Isn’t teacher retention a problem solved by raising all teacher salaries to a competitive wage as partially done by resolution of teacher strikes and walkouts in Chicago, West Virginia, Oklahoma, Arizona, Los Angeles, and elsewhere? The simple answer is no.
Higher salaries may work to retain the most effective teachers, but they also retain the least effective. In fact, the across-the-board raises—the hallmark of the settlements with teachers—make getting out of the bad salary situation even more difficult, because they slow the chances of any new openings in the teacher force.
The primary economic argument for across-the-board increases is that they make teaching more attractive relative to other careers, thus changing the choices of an upcoming group of college students and leading to a stronger future teaching force. Such logic assumes that a significant number of “better” college students train to teach, that the schools make good hiring decisions from this newly expanded pool of trained teachers, and that the higher salaries continue.
Each of these assumptions is based on limited evidence. Even if they are true, however, significant changes would take years, maybe decades. Would higher salaries continue in the face of little noticeable improvement in student achievement? It seems likely that salaries would simply revert to the bad equilibrium.
The only practical solution apparent to me is the “grand bargain"—an idea broached more than 15 years ago but now perhaps more feasible as teacher salaries stagnate and U.S. student achievement continues to lag that of other countries. This bargain is simple: a substantial increase in teacher salaries combined with policies that produce a significant tilt toward more effective teachers.
Teachers’ unions have historically resisted such a deal, opting instead for smaller across-the-board salary increases accompanied by more teachers and staff (which has the character of a union membership campaign). Salaries have then continued to stagnate as more personnel soak up available school expenditures. Additionally, raises going indiscriminately to ineffective teachers likely dampen public enthusiasm for salary increases.
Of course, linking raises to performance requires evaluations with consequences. Mentioning evaluation often brings out a slew of arguments aimed at showing that any evaluation system—whether involving measures of student learning, supervisor and peer ratings, or parental input—has potential flaws. The claim that teachers can’t be evaluated meaningfully stands in stark contrast, however, to what is seen in the vast majority of complex jobs across the economy.
A change will take leadership. To set a new, more positive path on evaluation, union leaders might take seriously one strand of their own rhetoric: We need to professionalize teaching. To some, professionalizing teachers means paying teachers the same as accountants. A more apt definition is professionals are people willing to be held responsible for their performance.

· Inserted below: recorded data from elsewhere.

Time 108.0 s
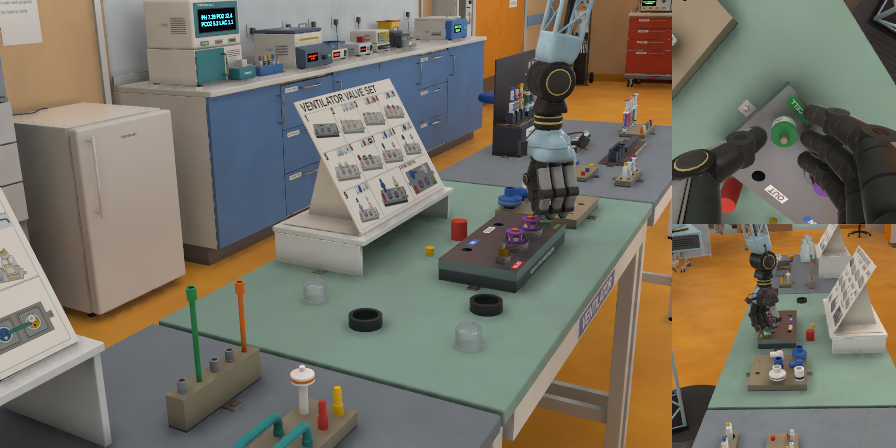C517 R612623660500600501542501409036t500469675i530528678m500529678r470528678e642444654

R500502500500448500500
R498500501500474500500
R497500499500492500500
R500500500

If teachers and their unions were to move toward this understanding of professionalization, I think we could escape our bad salary deal. I believe the public would be willing to pay much better salaries to effective teachers to make our students more competitive in the world economy.
The teachers’ unions are struggling to find their footing in a world where less than half of the public thinks unions have a positive impact on schools and where the Janus v. AFSCME Council 31 decision weakens their ability to attract and hold members. Under the grand bargain, however, teachers could be paid significantly more, and unions could play an important role in promoting and shaping teacher evaluations. Most important, enhanced student achievement would engender broad economic gains across society.